7 Deadly Sins of Dale Cooper and Audrey Horne
Lust
Everyone knew Audrey wanted Dale, or simply, an escape, yet no one seemed to realize that Dale wanted her just as much. Ever since she walked into the room he was drawn to her and those freshly squeezed grapefruits pushing against her sweater. From the beginning he knew she was very young, but not until he asked her about her age did he realize how wrong it all was. Still, he smiled and his eyes lingered on her for a few seconds too long. Maybe this was the start of something new or maybe it was just another unfulfilled fantasy.
Gluttony
This was our first anniversary and I baked a pie. I knew how much Dale loved pie, among other foods. At first, I wanted to make a cherry pie, but I decided against it. It isn't wise to challenge the Double R Diner in matters like these. Sometimes I feel like Dale eats a little too much food, but it's one of the things I love about him. If he never ate breakfast at The Great Northern, we wouldn't have had some of our most intimate moments. Sometimes a love of food can lead to a love of your life.
Greed
He knew he shouldn't keep coming back for pie, but he couldn't get enough of that cherry pie. It tasted like heaven, yet he wanted something more. He wanted someone. He wanted someone who wanted him. He wanted someone he couldn't have. He felt that he wanted too much. She felt that he wanted too little. She wanted him more than anything, and she always gets what she wants, but not when she truly needs it.

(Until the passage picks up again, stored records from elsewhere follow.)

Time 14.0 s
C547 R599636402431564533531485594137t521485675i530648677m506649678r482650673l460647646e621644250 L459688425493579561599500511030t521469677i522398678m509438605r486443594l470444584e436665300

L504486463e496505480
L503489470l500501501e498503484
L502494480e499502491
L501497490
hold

She might just be a high school girl, but she knows what she wants, and doesn't care if it's too much to ask for.
Wrath
This has gone on too long. He wants me. I can see it in his eyes. What is this friends' crap? I do love that he considers us friends, but none of my friends stare at me like that. I felt his eyes burning into my soul. I shouldn't be angry after spending hours with the man I love, but I know we could have more. After last night, I feel us becoming closer. He let me stay over since it was late. He made me promise not to cross the pillow barrier. I want him to trust in me.
Pride
He finally gave in, not that he didn't want to anyways. I feel so proud of myself and my flirting techniques. I am officially dating Special Agent Dale Cooper. I can finally call him My Special Agent. I can't wait to spread the news, but that can wait. I have to get ready for our date and I want him to be proud to have me on his arm. I'm glad he doesn't think of me as a child. I know he has to keep up appearances, but at least he loves me enough to not mind as much anymore.
Sloth
We have been going out for a few months now, and I do love Audrey very much, but sometimes she can be a bit much. I work all day, yet when we meet up, she expects me to be all energy. I don't relax all day like she does, and sometimes I need to relax just like she does. Oh well, I love her and it is true. She does get what she wants. Most of the time, I want it too, even if I am tired. I'll soon get home to another fantastic night with my lazy, beautiful, doll.
Envy
Today I saw Dale with some female agent. I think it was Denise of something. She may be close to Dale, but not as close as me. Anyways, she seemed pretty big boned and manly. I am somewhat happy though. I will be an FBI agent, so Dale and I will be together when I am all grown up and on my own, just like I promised. Dale might have been surprised by the kiss, but I could tell he liked it. I hurried out of the room after that, but I wanted to see the look on Denise's face.